A range of models use this approach:

Linear discriminant analysis assumes \(f_k(x)\) is a multivariate Gaussian with same covariances.
Quadratic discriminant analysis assumes \(f_k(x)\) is a multivariate Gaussian with different covariances
Model Based Prediction assumes more complicated versions for the covariance matrix
Naive Bayes assumes independence between features for model building

55.4 Why Linear Discriminant Analysis?

\[log \frac{Pr(Y = k|X = x)}{Pr(Y = j|X = x)}\] \[= log \frac{f_k(x)}{f_j(x)} + log \frac{\pi_k}{\pi_j}\] \[= log \frac{\pi_k}{\pi_j} - \frac{1}{2}(\mu_k + \mu_j)^T \sum^{-1}(\mu_k + \mu_j) + x^T \sum{-1}(\mu_k - \mu_j)\]

55.5 Decision Boundaries

Each ring below represents a different Gaussian distribution corresponding to a different class. The decision boundaries are created from the points of intersection between these Gaussian distributions.

55.6 Discriminant Function

\[\delta_k(x) = x^T \sum^{-1} \mu_k - \frac{1}{2} \mu_k \sum^{-1} \mu_k + log(\mu_k)\] Where:

\(\mu_k\) is the mean of the class \(k\) for all features
\(\sum^{-1}\) is the inverse of the covariance matrix
The observation is chosen by maximising the value of \(\delta_k(x)\)
Decide on class based on \(\hat{Y}(x) = argmax_k ~~\delta_k(x)\)
Usually estimate parameters with maximum likelihood.

55.7 Naive Bayes

Suppose we have many predictors, we would want to model: \(Pr(Y = k|X_1, ..., X_m)\)
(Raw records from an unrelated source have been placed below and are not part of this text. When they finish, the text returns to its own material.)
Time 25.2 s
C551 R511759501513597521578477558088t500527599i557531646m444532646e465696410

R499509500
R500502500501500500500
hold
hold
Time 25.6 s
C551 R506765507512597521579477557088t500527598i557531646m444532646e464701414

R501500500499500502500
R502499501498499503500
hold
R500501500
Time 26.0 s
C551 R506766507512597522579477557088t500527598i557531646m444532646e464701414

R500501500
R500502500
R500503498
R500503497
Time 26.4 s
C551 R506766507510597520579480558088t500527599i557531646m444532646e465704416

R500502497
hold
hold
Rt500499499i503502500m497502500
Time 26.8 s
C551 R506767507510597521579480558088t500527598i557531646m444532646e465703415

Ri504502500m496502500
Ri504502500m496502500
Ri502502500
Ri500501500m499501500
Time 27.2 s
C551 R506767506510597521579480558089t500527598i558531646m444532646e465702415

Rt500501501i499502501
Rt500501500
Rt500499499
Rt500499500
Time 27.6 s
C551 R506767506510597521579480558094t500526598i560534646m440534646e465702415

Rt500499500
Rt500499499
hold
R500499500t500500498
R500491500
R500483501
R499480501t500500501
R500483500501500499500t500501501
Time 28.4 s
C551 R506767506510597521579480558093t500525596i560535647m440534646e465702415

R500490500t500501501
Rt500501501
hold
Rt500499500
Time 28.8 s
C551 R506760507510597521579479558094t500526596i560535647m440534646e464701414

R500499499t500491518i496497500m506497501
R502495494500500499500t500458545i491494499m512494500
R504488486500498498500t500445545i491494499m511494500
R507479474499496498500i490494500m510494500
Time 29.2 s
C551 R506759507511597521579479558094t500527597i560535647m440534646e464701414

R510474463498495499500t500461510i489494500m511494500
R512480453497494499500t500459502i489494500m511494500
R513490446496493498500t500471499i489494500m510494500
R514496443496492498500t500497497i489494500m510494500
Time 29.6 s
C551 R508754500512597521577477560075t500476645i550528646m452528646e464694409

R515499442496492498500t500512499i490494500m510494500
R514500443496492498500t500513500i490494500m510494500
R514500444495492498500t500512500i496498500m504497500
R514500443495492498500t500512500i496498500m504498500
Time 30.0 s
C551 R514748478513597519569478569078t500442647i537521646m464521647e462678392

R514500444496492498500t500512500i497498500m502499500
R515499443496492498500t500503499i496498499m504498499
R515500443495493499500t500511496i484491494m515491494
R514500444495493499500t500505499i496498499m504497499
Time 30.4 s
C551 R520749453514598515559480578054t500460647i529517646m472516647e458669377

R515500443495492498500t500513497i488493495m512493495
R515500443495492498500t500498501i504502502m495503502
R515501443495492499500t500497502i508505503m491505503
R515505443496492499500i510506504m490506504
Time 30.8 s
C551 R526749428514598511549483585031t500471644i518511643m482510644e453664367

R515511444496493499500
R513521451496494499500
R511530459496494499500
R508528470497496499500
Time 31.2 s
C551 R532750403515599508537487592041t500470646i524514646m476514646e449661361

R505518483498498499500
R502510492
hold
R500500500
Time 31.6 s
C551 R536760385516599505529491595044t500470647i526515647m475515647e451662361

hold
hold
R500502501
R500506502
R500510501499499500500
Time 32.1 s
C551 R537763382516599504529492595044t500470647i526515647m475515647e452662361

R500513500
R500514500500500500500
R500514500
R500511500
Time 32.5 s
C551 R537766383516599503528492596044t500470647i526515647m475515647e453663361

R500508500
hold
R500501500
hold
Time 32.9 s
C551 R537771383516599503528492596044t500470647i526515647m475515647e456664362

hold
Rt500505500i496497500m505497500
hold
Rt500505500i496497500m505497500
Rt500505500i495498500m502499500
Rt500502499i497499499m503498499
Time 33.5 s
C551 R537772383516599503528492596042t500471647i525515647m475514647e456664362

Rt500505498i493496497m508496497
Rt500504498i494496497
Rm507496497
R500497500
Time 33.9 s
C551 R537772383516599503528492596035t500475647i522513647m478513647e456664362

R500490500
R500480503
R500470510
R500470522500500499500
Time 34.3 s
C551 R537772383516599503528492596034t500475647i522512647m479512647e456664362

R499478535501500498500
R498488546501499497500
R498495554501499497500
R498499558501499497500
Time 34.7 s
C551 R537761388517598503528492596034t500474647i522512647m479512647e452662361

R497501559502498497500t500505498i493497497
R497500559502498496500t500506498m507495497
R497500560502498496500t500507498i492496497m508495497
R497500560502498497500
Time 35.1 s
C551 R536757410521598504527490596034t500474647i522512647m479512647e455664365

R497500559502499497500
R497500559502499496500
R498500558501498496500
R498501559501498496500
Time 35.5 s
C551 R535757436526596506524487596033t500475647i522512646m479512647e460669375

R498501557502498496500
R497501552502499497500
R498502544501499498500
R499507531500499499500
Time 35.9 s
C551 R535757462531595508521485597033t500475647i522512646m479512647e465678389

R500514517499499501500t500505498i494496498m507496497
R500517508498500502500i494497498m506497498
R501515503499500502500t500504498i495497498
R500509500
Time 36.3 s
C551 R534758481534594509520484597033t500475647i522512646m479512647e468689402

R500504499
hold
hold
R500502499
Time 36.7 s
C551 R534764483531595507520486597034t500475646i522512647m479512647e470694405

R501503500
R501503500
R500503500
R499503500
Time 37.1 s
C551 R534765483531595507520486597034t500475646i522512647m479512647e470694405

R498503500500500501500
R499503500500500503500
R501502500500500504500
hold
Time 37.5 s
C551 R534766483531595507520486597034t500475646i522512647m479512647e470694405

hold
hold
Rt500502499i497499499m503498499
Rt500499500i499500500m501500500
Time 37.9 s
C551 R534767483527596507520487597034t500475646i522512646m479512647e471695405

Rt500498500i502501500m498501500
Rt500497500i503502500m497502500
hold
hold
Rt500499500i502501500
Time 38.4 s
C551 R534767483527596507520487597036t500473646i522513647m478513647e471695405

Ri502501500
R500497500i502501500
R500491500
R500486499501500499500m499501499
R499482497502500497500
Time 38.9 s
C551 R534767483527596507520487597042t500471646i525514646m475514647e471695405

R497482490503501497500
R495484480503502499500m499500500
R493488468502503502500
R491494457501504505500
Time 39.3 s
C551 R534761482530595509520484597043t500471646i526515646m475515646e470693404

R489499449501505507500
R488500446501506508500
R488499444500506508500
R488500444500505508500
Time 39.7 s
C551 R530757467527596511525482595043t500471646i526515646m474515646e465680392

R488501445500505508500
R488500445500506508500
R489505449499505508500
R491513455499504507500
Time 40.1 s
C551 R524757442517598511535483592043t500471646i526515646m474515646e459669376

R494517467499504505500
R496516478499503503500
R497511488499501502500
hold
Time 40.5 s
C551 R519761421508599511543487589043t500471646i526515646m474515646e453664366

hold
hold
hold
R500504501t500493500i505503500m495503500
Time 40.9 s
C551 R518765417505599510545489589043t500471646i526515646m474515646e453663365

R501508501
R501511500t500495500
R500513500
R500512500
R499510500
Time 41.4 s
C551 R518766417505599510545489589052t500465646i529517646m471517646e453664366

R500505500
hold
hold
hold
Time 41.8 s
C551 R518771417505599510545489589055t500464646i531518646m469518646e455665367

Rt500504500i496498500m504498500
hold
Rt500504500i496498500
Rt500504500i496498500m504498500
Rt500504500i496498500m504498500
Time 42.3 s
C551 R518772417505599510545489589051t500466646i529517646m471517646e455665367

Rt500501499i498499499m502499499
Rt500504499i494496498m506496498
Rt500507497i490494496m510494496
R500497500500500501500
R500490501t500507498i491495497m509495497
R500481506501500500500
We could use Bayes Theorem to get:

\[Pr(Y = k|X_1, ..., X_m) = \frac{\pi_k Pr(X_1, ..., X_m|Y = k)}{\sum_{l=1}^K Pr(X_1, ..., X_m|Y = k) \pi_l}\] \[\propto~~\pi_k Pr(X_1, ..., X_m|Y = k)\] This can be written:

\[P(X_1, ..., X_m|Y = k) = \pi_k P(X_1| Y =k) P(X_2, ..., X_m| X_1, Y = k)\] \[P\pi_k P(X_1| Y =k) P(X_2, ..., X_m| X_1, Y = k)P(X_3, ..., X_m|X_1, X_2, Y = k)\] \[\pi_k P(X_1| Y =k) P(X_2, ..., X_m| X_1, Y = k)...P(X_m|X_1, ..., X_{m-1}, Y = k)\] With assumptions, this simplifies to: \[\approx \pi_k P(X_1|Y = K)P(X_2|Y = K)...P(X_m|Y = K)\]

55.8 Example: Iris Data

library(klaR)

# Load data 
data(iris)
table(iris$Species)

## 
##     setosa versicolor  virginica 
##         50         50         50

# Create data partitions
inTrain <- createDataPartition(y = iris$Species, 
                               p = 0.7, list = FALSE)
training <- iris[inTrain, ]
testing <- iris[-inTrain, ]

dim(training); dim(testing)

## [1] 105   5

## [1] 45  5

# Create model using train function
modlda <- train(Species ~., data = training, method = "lda")
modnb <- train(Species ~., data = training, method = "nb")

# Predict with each model
plda <- predict(modlda, testing)
pnb <- predict(modnb, testing)

# View results 
table(plda, pnb)

##             pnb
## plda         setosa versicolor virginica
##   setosa         15          0         0
##   versicolor      0         14         0
##   virginica       0          1        15

# View differences between results
equalPredictions <- (plda == pnb)

qplot(Petal.Width, Sepal.Width, colour = equalPredictions, data = testing)